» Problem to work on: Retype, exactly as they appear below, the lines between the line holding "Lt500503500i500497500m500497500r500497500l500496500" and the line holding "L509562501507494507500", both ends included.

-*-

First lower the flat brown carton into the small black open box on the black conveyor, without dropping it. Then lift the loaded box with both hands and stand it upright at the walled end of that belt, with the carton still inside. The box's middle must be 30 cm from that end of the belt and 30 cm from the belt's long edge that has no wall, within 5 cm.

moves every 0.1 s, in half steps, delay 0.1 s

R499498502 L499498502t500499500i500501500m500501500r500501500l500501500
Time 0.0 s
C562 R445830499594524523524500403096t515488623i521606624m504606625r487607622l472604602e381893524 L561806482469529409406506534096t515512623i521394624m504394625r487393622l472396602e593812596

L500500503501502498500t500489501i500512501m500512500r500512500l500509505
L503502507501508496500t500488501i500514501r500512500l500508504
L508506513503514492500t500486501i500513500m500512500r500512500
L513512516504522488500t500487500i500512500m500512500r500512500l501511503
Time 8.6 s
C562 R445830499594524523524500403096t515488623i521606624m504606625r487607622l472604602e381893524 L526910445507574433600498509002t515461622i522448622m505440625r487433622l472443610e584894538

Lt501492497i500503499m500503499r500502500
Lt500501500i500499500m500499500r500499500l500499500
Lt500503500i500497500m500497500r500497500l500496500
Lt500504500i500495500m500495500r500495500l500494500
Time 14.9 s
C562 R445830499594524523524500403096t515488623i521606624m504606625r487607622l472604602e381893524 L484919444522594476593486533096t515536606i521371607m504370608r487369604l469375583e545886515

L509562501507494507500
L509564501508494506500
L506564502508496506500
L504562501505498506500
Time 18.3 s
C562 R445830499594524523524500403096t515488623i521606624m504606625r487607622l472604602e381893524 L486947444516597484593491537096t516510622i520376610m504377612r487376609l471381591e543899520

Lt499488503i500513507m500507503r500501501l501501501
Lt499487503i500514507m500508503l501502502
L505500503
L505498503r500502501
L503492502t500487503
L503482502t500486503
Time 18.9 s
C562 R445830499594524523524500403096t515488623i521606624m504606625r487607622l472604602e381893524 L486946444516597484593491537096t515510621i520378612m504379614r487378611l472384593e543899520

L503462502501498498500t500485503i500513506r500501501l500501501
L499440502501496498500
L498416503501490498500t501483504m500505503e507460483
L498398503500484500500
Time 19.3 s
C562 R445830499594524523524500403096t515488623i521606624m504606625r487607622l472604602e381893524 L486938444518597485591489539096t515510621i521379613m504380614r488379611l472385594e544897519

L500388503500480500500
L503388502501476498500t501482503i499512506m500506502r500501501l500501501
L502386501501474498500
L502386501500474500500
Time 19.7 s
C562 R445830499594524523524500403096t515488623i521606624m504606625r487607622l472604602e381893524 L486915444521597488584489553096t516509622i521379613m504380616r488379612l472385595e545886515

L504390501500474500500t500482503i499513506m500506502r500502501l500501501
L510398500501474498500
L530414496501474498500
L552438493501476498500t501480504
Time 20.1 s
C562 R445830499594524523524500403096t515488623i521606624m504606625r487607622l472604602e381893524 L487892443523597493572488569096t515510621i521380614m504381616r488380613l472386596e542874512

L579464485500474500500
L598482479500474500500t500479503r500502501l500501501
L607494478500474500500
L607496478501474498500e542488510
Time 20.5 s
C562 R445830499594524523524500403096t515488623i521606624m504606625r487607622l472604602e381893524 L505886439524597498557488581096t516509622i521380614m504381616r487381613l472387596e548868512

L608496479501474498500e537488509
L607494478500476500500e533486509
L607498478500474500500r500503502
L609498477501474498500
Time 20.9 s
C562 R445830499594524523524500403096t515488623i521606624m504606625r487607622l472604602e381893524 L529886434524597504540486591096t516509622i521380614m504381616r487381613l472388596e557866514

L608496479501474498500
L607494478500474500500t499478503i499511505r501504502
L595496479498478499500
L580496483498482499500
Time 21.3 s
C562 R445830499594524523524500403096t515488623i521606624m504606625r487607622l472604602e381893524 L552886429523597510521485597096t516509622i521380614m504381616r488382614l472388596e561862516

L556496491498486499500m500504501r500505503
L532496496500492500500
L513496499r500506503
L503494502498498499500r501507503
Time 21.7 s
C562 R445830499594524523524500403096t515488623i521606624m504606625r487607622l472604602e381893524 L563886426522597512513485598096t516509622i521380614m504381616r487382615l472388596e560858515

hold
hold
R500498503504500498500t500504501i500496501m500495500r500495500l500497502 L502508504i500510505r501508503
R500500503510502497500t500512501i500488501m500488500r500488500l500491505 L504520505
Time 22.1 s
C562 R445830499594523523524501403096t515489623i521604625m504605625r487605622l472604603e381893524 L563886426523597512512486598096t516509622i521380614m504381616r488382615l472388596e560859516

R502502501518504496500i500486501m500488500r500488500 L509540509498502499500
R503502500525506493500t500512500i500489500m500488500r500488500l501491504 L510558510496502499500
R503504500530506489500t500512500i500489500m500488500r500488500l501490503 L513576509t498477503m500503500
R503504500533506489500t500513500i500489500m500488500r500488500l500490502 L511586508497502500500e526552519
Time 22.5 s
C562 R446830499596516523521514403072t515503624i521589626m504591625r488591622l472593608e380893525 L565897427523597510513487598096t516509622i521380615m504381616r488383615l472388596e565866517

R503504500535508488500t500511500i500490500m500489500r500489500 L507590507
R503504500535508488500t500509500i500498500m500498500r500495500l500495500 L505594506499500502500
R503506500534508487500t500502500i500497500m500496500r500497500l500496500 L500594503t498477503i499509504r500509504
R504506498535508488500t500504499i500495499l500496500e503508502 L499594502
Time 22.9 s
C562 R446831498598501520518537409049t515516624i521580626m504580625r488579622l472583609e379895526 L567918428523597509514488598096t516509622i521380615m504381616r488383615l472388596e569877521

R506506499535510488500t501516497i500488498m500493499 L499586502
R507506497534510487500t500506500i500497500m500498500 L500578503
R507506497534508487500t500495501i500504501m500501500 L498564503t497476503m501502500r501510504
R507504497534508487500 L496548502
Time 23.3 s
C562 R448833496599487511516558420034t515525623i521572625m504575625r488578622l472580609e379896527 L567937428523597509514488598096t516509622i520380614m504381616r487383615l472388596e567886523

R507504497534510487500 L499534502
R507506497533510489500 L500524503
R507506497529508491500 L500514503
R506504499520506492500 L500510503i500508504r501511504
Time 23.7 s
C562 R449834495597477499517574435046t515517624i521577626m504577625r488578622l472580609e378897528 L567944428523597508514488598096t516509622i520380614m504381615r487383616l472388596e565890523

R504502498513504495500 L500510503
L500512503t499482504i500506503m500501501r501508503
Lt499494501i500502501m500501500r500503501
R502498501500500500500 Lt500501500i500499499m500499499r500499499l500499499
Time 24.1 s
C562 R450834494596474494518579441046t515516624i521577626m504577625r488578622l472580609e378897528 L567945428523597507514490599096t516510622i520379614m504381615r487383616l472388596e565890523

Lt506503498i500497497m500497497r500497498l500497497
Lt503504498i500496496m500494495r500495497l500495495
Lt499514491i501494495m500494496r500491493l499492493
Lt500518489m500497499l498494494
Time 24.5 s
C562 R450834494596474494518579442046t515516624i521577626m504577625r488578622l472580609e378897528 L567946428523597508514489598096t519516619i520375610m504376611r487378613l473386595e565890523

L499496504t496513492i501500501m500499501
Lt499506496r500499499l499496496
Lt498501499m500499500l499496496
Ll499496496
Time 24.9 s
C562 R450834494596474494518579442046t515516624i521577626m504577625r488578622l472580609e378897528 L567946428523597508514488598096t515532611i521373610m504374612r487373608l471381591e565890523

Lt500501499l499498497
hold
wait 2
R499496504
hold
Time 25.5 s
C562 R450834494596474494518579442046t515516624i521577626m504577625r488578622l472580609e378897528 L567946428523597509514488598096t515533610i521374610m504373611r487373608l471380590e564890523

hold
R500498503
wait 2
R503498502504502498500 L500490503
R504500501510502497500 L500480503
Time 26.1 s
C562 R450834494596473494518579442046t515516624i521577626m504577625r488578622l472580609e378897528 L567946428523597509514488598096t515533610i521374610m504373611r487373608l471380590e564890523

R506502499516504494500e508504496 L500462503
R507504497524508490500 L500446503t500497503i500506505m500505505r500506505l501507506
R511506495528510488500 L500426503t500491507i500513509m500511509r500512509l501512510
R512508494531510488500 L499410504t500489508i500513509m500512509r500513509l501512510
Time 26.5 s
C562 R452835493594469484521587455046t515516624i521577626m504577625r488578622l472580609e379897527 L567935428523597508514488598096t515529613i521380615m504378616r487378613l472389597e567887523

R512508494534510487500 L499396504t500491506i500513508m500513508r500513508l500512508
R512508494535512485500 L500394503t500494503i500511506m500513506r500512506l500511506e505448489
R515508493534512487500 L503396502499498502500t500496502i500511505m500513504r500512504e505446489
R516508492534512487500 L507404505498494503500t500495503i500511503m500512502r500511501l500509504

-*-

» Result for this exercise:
Lt500503500i500497500m500497500r500497500l500496500
Lt500504500i500495500m500495500r500495500l500494500
Time 14.9 s
C562 R445830499594524523524500403096t515488623i521606624m504606625r487607622l472604602e381893524 L484919444522594476593486533096t515536606i521371607m504370608r487369604l469375583e545886515

L509562501507494507500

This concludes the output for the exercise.